À partir de 1900, le cirque traditionnel, dont la décadence est déjà sensible en France et en Angleterre, lutte péniblement contre la concurrence du music-hall, qui lui enlève public et artistes. Depuis 1920, la formule des grands chapiteaux ambulants s'est particulièrement développée, comme celui de l'Allemand Sarrasani (1873-1934), les cirques Amar, Bouglione et Pinder. Au cours du xxe s., le cirque est devenu une grande entreprise industrielle et les petits cirques artisanaux ont aujourd'hui presque tous disparu.
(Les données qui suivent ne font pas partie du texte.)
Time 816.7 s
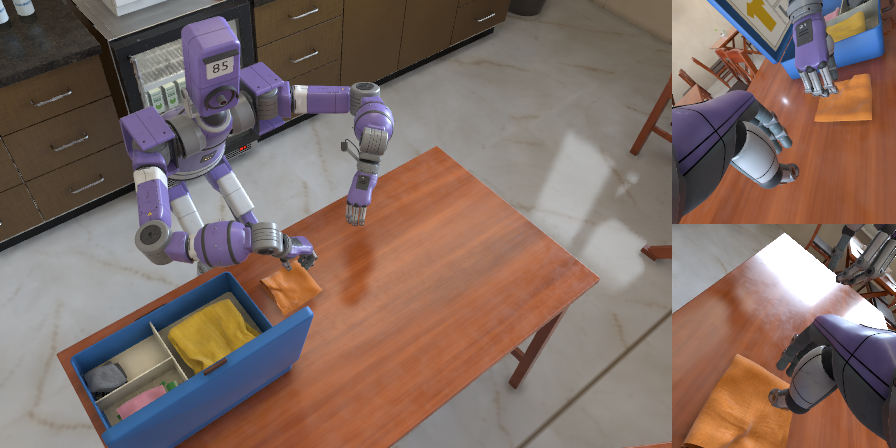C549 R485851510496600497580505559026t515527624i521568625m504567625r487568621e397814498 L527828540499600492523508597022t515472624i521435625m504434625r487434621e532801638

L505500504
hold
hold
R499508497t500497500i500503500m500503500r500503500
Dans le cirque actuel, les arts équestres, qui sont pourtant à l'origine de cette activité, tiennent une moindre part (même si certains cirques, comme celui animé, en France, par la troupe Zingaro [Bartabas], ne se consacrent qu'aux arts équestres). Bien des cirques donnent des spectacles qui ressemblent à des revues de music-hall. Cependant, à aucun moment de son histoire le cirque n'a offert une telle profusion et une telle diversité de numéros, comme en témoigne le Festival mondial de Monte-Carlo, grand rendez-vous annuel de la profession. Les artistes y accomplissent fréquemment des exploits que leurs prédécesseurs n'auraient jamais crus possibles : le trapéziste américain Don Martinez, par exemple, exécutait couramment un triple saut périlleux et demi avec son partenaire ; le célèbre cirque Knie, en Suisse, présentait un tigre dressé à chevaucher un rhinocéros, et une girafe et un hippopotame se sont produits dans des numéros. Les années 1980 sont marquées par des expériences de renouvellement multiples, comme celles d'Archaos et du cirque Plume en France, ou le cirque du Soleil au Canada. En 1990 s'est créé à Montréal, au Canada, la Fédération mondiale des écoles de cirque. Depuis le cirque n’a eu de cesse de se diversifier et, dans un vent de liberté, s’est ouvert aux autres arts.